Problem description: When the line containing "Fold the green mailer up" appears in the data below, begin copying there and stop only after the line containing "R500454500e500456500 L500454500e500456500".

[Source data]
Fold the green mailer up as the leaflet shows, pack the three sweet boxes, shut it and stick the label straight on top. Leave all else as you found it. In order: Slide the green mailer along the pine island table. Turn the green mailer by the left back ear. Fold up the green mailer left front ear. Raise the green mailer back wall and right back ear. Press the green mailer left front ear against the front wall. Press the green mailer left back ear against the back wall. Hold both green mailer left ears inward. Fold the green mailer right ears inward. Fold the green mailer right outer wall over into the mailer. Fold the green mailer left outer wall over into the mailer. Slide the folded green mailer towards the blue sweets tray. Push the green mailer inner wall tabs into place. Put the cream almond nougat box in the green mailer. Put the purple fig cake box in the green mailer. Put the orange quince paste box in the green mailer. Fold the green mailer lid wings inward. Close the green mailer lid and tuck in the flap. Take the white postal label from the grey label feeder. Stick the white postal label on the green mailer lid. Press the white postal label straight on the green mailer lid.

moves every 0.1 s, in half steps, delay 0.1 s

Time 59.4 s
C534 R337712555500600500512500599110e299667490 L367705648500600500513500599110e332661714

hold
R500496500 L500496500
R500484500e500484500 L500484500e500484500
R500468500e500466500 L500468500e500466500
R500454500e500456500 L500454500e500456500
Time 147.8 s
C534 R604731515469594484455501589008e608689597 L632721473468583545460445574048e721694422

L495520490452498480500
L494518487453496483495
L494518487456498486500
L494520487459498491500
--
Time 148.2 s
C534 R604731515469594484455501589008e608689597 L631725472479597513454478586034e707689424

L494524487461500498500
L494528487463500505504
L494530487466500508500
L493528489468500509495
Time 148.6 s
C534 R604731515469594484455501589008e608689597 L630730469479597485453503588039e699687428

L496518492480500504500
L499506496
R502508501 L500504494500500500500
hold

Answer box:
Fold the green mailer up as the leaflet shows, pack the three sweet boxes, shut it and stick the label straight on top. Leave all else as you found it. In order: Slide the green mailer along the pine island table. Turn the green mailer by the left back ear. Fold up the green mailer left front ear. Raise the green mailer back wall and right back ear. Press the green mailer left front ear against the front wall. Press the green mailer left back ear against the back wall. Hold both green mailer left ears inward. Fold the green mailer right ears inward. Fold the green mailer right outer wall over into the mailer. Fold the green mailer left outer wall over into the mailer. Slide the folded green mailer towards the blue sweets tray. Push the green mailer inner wall tabs into place. Put the cream almond nougat box in the green mailer. Put the purple fig cake box in the green mailer. Put the orange quince paste box in the green mailer. Fold the green mailer lid wings inward. Close the green mailer lid and tuck in the flap. Take the white postal label from the grey label feeder. Stick the white postal label on the green mailer lid. Press the white postal label straight on the green mailer lid.

moves every 0.1 s, in half steps, delay 0.1 s

Time 59.4 s
C534 R337712555500600500512500599110e299667490 L367705648500600500513500599110e332661714

hold
R500496500 L500496500
R500484500e500484500 L500484500e500484500
R500468500e500466500 L500468500e500466500
R500454500e500456500 L500454500e500456500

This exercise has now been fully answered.